On the other hand, a curved connecting portion 41 between the seat tail carrier plate 4b and the back carrier plate 5a is provided with a pair of brackets 42 (only one shown in FIGS. 2 and 14) which extend downwardly rearward. Each of the brackets 42 carries a guide pin 43 slidably fitted in the corresponding guide slot 40 of the guide arm 39. Thus, the seat tail carrier 4b together with the seat back 5 is movable rearwardly downward with the guide pin 43 slidably guided by the guide slot 40.

In FIGS. 6, 12, 13 and 16, reference numeral 44 indicates a lock device which forms an important feature of the present invention. This lock mechanism functions to hold the load applying pin 32 (the second racks 30 and the load applying roller 31 as well) at an adjusted position depending on the particular weight of the user, as described below.
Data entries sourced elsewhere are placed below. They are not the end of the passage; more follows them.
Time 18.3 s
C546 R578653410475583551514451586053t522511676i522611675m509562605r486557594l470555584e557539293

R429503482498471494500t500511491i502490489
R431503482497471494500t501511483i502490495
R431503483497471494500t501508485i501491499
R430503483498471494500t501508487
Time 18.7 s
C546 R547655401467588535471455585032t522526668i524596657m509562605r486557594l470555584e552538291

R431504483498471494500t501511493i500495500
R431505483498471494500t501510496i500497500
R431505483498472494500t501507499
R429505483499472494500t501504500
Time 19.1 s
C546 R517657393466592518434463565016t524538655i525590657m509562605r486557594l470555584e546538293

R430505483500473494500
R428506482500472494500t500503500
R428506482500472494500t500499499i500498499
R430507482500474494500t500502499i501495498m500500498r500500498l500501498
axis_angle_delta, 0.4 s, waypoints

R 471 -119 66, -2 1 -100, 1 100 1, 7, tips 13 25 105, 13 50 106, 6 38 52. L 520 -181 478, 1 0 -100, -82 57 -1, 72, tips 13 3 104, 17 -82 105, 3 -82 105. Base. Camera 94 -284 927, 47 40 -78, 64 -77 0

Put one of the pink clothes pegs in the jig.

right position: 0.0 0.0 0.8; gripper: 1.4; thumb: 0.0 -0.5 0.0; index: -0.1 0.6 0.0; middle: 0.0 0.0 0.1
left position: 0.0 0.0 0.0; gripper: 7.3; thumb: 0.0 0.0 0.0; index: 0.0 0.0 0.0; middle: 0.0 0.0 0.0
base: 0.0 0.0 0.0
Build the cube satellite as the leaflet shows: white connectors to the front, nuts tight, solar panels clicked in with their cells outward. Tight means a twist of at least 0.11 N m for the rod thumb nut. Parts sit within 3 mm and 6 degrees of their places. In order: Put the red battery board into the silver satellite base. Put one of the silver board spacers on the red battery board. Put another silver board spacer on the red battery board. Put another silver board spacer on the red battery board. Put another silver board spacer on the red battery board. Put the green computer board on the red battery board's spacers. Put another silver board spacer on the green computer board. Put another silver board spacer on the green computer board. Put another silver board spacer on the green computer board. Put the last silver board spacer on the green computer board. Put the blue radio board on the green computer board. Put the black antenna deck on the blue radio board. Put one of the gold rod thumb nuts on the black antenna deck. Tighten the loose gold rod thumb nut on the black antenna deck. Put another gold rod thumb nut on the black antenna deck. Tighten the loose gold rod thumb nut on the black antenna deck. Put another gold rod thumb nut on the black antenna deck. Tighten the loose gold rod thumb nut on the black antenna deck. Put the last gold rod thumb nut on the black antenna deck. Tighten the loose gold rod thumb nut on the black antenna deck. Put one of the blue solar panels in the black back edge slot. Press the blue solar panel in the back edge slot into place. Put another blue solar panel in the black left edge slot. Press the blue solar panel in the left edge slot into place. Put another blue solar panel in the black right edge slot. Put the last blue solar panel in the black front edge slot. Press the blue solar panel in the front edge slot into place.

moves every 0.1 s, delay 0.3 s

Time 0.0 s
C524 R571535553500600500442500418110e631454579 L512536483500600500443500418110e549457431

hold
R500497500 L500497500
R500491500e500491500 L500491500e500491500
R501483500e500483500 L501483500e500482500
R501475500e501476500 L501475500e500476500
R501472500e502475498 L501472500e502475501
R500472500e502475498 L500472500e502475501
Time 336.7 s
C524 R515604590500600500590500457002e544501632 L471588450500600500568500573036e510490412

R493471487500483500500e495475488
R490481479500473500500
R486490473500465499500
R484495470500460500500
The lock device 44 includes the ratchet gears 25c of the pinion assembly 25 already described. The lock device 44 further includes a pair of ratchet members 45 associated with the respective ratchet gears 25c.

Each of the ratchet members 45 is pivotally supported on a pin 46 which is mounted to the corresponding inner side bracket 14c of the mechanism carrier 14. The ratchet member 45 has a pawl 45a for releasable engagement with the corresponding ratchet gear 25c, and an engaging recess 45b which is open downwardly. The ratchet member 45 is always urged by a return spring 47 to bring the ratchet pawl 45a away from the corresponding ratchet gear 25c. The return spring 47 is fitted on the pin 46.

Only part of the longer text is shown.